Balyoz ve Ergenekon’dan sonra Poyrazköy davasının da boşa çıktığı, böylece “darbecilerle hesaplaşma” iddiasının “yeni tehdit” olarak ortaya atılan “paralel yapı” üzerinden hedef değiştirdiği bir noktada, sürecin önceki safahatında yazdığımız bazı hususları tekrar hatırlatmakta fayda gördük:
* “Ergenekon ve darbe planları ekseninde yapılan operasyonlar, gözaltı ve tutuklamalar, açılan davalar, bunların muhatabı ve hedefi olan kesim tarafından ‘mağduriyet’ bağlamında değerlendiriliyor ve o şekilde de takdim ediliyor.
“Süreç devam ederken gözlenen ve ‘Çifte standart mı uygulanıyor? Aynı ithamlara muhatap olanlardan, ‘arkası sağlam’ olanlar kollanıyor mu? İlgili-ilgisiz herşey aynı torbaya doldurulup, iradî veya gayri iradî birtakım mağduriyetlere de yol açılıyor mu?’ gibi istifhamların oluşmasına yol açan bazı işaretler söz konusu. Hangi cenahta olursa olsun mağduriyet hissinin yaşanmasına veya var olan böyle bir duygunun güçlenerek devamına sebep olabilecek tavır, söylem ve uygulamalardan kaçınılmalı.” (29.1.11)
* “Darbe girişimlerine karşı hukukun işlemesi son derece önemli. Dileyelim ki, dava süreci fazla uzamadan, kurunun yanında yaşı da yakacak haksızlıklara meydan vermeden, demokratik hukuk devletine kastedenleri de hak ettikleri cezaya çarptırıp ibret-i müessire teşkil edecek şekilde sonuca bağlansın. Ve böyle tertipler artık tarihe karışsın.” (15.2.11)
* “Türkiye’ye çok büyük zararlar veren ve çok şey kaybettiren darbeci zihniyetle hukuk zemininde hesaplaşılması elbette önemli ve gerekli. Ama bunun, rövanş duygularını ve dahası siyasî hesapları işin içine karıştırmadan, tamamen hukuk çerçevesi içinde götürülmesi gerekiyor. Dahası, bu noktada asıl odaklanılması gereken şey, yürürlükteki ihtilâl anayasası başta olmak üzere, darbe ürünü yapı ve sistemin bütün dayanaklarını ortadan kaldırıp, çağdaş standartlarda bir demokratik hukuk düzeninin inşası olmalı. Buna yönelik yapısal köklü reformlar ne kadar gecikirse, sıkıntılar o derece artarak devam eder. Siyaset alanında muvafık-muhalif, yandaş-karşıt olunabilir; ancak yargı ve adalette asla...” (17.2.11)

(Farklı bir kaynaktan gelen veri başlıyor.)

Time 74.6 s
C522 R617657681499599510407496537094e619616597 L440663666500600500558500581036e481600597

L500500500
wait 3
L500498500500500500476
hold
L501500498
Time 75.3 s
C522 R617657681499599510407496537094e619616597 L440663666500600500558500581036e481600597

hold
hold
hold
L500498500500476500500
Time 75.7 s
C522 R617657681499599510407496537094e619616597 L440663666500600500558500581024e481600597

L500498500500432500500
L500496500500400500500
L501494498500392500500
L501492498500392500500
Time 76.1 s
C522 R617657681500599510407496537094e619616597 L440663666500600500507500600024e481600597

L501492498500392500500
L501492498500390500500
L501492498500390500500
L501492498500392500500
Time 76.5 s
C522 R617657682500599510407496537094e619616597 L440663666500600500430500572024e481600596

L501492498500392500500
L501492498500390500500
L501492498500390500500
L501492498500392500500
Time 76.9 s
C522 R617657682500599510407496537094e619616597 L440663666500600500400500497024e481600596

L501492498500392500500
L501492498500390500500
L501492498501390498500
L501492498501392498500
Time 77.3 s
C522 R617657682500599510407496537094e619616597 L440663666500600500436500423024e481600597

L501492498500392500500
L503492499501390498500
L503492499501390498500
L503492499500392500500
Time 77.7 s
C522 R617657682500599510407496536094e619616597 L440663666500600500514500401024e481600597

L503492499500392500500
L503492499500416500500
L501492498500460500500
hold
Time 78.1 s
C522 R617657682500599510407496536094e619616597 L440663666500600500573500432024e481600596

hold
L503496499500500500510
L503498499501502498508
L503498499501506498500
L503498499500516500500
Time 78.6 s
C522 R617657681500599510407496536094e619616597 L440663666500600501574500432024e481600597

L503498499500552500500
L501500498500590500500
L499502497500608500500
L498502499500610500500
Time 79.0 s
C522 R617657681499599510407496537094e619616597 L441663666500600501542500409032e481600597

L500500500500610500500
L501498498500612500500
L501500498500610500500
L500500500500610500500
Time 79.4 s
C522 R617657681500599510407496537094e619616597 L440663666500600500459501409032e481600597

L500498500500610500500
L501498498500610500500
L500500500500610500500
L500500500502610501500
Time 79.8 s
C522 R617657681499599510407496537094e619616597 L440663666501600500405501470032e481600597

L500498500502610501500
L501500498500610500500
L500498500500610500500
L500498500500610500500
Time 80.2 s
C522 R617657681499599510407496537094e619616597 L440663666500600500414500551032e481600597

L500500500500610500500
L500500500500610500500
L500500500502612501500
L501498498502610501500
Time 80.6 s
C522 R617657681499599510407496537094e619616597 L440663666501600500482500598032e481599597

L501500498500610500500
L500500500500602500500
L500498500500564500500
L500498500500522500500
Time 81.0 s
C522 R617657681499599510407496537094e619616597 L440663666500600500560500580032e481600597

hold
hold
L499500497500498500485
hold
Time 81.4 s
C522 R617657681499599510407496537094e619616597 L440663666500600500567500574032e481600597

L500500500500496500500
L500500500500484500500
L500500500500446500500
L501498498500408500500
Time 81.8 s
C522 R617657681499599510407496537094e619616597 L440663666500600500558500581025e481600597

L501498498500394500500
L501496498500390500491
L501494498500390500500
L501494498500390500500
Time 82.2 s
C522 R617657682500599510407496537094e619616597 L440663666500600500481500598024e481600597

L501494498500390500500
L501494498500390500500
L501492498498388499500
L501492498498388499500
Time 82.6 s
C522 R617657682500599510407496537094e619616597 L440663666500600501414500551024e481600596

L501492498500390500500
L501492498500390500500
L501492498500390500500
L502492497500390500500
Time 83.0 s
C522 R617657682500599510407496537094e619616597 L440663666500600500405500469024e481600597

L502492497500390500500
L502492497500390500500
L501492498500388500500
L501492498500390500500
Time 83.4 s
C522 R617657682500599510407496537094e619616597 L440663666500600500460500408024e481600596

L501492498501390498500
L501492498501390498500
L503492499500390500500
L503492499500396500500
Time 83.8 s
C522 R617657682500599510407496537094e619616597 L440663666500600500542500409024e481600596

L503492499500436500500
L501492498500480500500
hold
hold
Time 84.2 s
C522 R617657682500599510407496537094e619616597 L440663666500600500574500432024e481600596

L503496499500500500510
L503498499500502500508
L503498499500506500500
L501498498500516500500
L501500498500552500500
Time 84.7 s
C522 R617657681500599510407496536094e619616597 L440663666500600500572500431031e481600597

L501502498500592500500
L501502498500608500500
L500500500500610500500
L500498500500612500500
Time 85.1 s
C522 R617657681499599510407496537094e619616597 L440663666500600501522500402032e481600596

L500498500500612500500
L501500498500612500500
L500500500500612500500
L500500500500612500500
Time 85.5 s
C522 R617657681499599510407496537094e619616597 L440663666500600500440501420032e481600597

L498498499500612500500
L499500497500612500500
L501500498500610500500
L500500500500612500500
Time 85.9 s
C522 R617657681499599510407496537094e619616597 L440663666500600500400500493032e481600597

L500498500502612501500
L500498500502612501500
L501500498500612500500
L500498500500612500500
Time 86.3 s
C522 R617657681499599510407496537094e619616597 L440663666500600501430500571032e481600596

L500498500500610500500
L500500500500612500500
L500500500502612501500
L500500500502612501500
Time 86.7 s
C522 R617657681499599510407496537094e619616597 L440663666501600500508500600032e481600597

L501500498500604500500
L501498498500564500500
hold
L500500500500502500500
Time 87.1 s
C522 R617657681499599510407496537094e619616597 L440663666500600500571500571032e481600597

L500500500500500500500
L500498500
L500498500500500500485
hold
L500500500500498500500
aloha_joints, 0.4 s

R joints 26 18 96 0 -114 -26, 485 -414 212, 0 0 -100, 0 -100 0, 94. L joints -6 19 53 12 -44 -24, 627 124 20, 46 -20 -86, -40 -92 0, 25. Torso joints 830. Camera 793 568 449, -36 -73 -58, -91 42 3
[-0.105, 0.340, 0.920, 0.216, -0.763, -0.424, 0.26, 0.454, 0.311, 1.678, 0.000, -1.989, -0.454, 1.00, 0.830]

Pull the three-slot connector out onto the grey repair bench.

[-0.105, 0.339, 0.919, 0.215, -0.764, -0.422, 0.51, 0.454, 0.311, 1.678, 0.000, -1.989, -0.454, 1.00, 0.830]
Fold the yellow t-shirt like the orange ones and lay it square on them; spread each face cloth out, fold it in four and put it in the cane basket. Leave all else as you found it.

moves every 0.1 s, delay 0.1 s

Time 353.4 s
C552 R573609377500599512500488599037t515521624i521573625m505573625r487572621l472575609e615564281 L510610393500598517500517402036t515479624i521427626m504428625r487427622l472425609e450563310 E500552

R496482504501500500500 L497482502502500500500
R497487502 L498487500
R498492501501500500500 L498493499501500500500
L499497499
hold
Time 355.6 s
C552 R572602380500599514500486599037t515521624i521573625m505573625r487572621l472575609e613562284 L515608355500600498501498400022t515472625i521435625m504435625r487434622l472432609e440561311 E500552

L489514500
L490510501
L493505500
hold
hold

Hatırlatmalara devam edeceğiz.
tweet 1- Mehmed Şevket Eygi Millî Gazete’de yazmış: Bediüzzaman bir İslam büyüğüdür, Risale-i Nur Külliyatı ümmetin malıdır, tekel altına alınamaz.
tweet 2- PKK bölgede “paralel vergi daireleri” kurup halkı haraca bağlarken, polisin Siirt’te cemaat okullarına operasyon gerekçesi: vergi kaçırmak.